Sujet : Re: Good hash for pointers
De : jameskuyper (at) *nospam* alumni.caltech.edu (James Kuyper)
Groupes : comp.lang.cDate : 19. Jun 2024, 00:23:37
Autres entêtes
Organisation : A noiseless patient Spider
Message-ID : <v4t4tq$1j49k$1@dont-email.me>
References : 1 2 3 4 5 6 7 8 9 10 11 12 13 14 15 16 17 18 19
User-Agent : Mozilla Thunderbird
Tim Rentsch <
tr.17687@z991.linuxsc.com> writes:
...
I see. So it isn't that you think "ANSI C" is wrong, just
that it might be misleading or that C89 or C90 is preferable.

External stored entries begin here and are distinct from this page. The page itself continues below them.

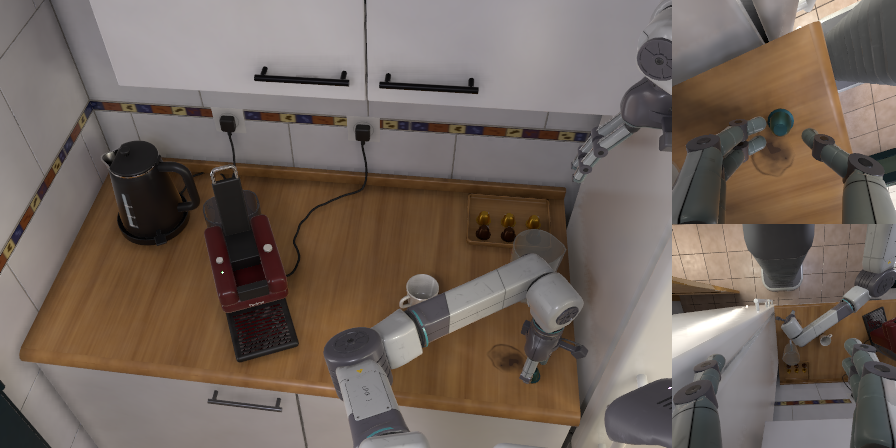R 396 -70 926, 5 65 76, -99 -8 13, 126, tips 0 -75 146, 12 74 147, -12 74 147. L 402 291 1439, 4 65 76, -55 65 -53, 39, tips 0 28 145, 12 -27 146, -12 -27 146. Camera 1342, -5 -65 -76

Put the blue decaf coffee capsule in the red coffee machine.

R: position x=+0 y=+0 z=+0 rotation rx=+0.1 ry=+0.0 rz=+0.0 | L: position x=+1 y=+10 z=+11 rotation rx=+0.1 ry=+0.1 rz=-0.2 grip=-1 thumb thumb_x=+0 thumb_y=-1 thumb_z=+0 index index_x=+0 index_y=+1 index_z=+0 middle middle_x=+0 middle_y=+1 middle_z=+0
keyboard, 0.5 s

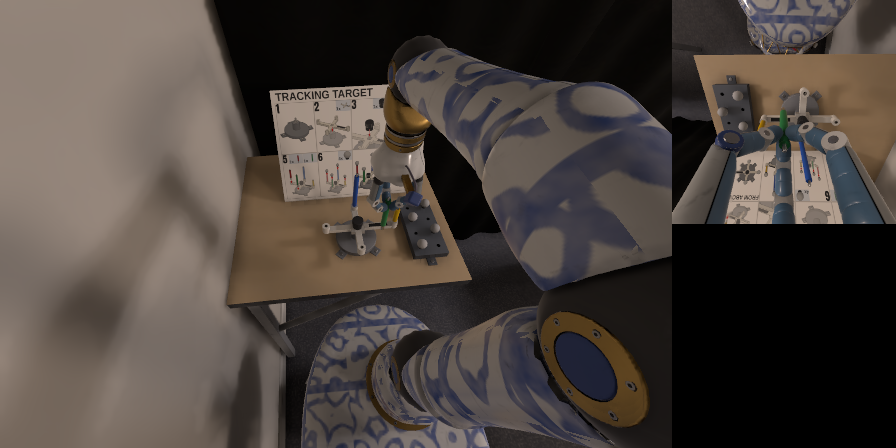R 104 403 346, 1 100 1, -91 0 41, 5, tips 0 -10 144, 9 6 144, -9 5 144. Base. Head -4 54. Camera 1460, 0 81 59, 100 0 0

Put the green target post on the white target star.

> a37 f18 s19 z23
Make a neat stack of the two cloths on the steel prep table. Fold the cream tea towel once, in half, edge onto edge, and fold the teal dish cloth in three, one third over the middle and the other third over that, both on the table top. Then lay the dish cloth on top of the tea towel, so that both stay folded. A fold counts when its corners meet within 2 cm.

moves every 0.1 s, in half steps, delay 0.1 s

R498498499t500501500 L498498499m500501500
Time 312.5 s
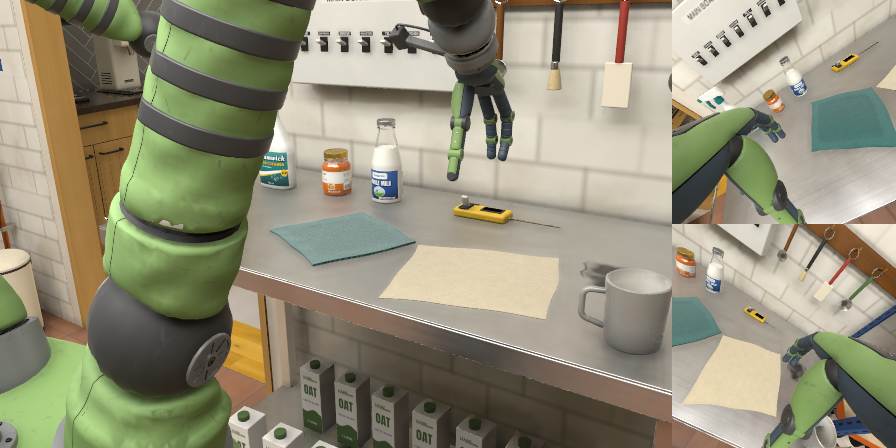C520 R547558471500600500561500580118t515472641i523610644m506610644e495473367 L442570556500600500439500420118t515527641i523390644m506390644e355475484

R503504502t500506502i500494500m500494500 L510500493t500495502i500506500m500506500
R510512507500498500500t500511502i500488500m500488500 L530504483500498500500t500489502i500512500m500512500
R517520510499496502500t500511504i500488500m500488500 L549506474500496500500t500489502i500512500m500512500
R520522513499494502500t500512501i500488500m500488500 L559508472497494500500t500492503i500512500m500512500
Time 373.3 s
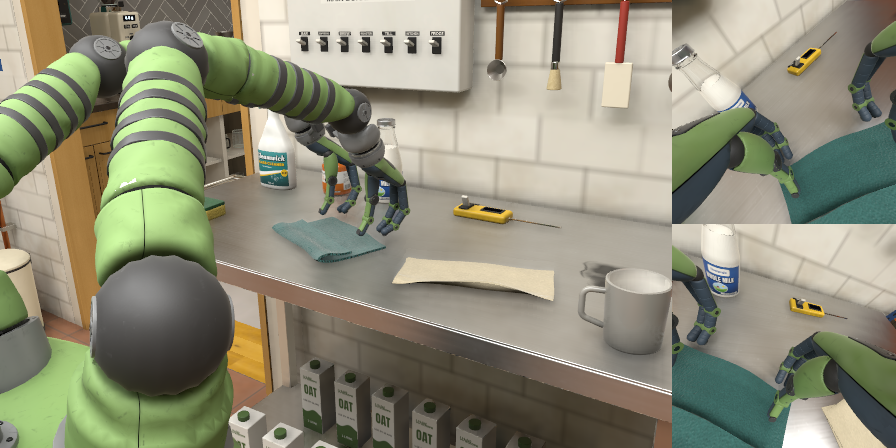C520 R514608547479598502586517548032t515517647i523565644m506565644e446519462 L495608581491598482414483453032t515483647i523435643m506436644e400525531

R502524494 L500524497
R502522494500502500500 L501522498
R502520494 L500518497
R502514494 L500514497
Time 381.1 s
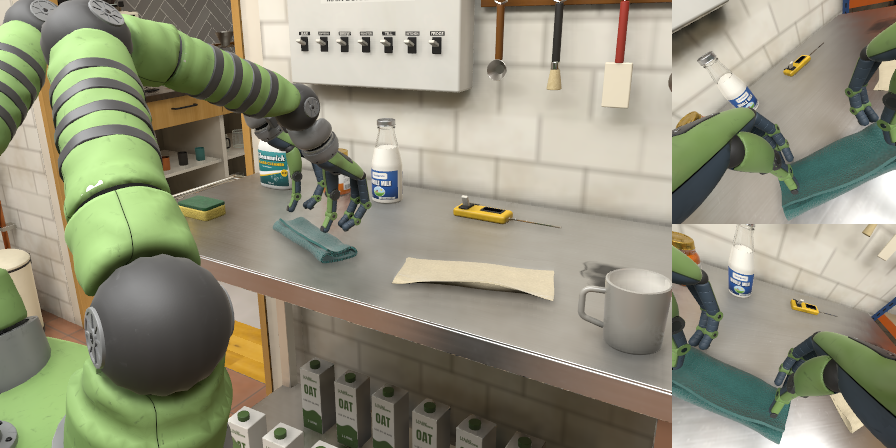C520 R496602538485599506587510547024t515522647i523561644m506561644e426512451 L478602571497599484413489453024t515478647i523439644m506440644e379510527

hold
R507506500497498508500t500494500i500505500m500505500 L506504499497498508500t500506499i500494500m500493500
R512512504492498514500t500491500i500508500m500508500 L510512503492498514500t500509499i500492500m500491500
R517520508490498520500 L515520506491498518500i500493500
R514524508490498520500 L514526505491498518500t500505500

ANSI's documentation is quite clear about the fact that there is, at any
time, only one ANSI C standard, which is the version most recently
approved - the older versions cease to be ANSI standards as soon as
newer ones are approved. C17 is the current ANSI standard for C.
Therefore, using "ANSI C" to mean specifically C89 is inaccurate, unless
the wording makes it clear that it's referring to a time period when
that was the current ANSI C standard.
Personally I would be surprised if someone used "ANSI C" to
mean anything other than C89/C90,
I would expect the term to be used almost exclusively by people who
incorrectly think that it means C89. Since it became an ISO standard
with C90, few people who care about the latest version of the C standard
worry about the parallel ANSI standard. Most people never got into the
habit of using "ISO C" to mean specifically C90, so they didn't need to
break that habit when it was superseded by C99.